A particularly apposite opinion is Streetwise Maps, Inc. v. Vandam, Inc., 159 F.3d 739 (2d Cir. 1998), which involved to a glossy map of New York City. And then there is County of Suffolk, N.Y. v. First American Real Estate Solutions, 261 F.3d 179 (2d Cir. 2001), which injected a new incentives based test for protection. Under that approach, there is no need for the incentive of copyright for the transit authorities to publish the subway maps; they have to anyway, if not by law, by necessity.
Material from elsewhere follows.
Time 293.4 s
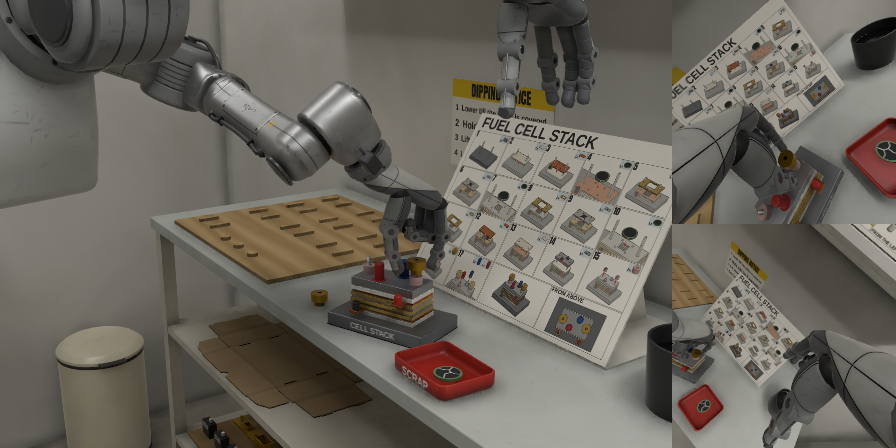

Unlike Section 105 of title 17, which bars protection for works of the United States government, there is no bar on state governments (or subdivisions or corporations owned by them) owning copyright, although states are free to ban protection: given states lack vigorous assertion of sovereign immunity, common decency would require them to disavow copyright. There is no statutory bar to protection for original subway maps, therefore. There should, though, be a common sense bar but that, like common decency, is apparently lacking.

10 comments:

  1. Anonymous12:57 AM

    Isn't it irrelevant under what theory maps gain protection since they were in the very first copyright act passed by the first congress in its second session very shortly after the ratification of the Constitution and its copyright clause? Would anyone dispute that the intent of the Framers had been to consider a map as a writing advancing the progress of science - - be it a drawing or be it completely utilitarian. If utilitarian, I would agree that it challenges a whole line of contrary interpretations of works of authorship - - but it’s those interpretations that might be worthy of review rather than trying to ex post facto fit maps into their logic.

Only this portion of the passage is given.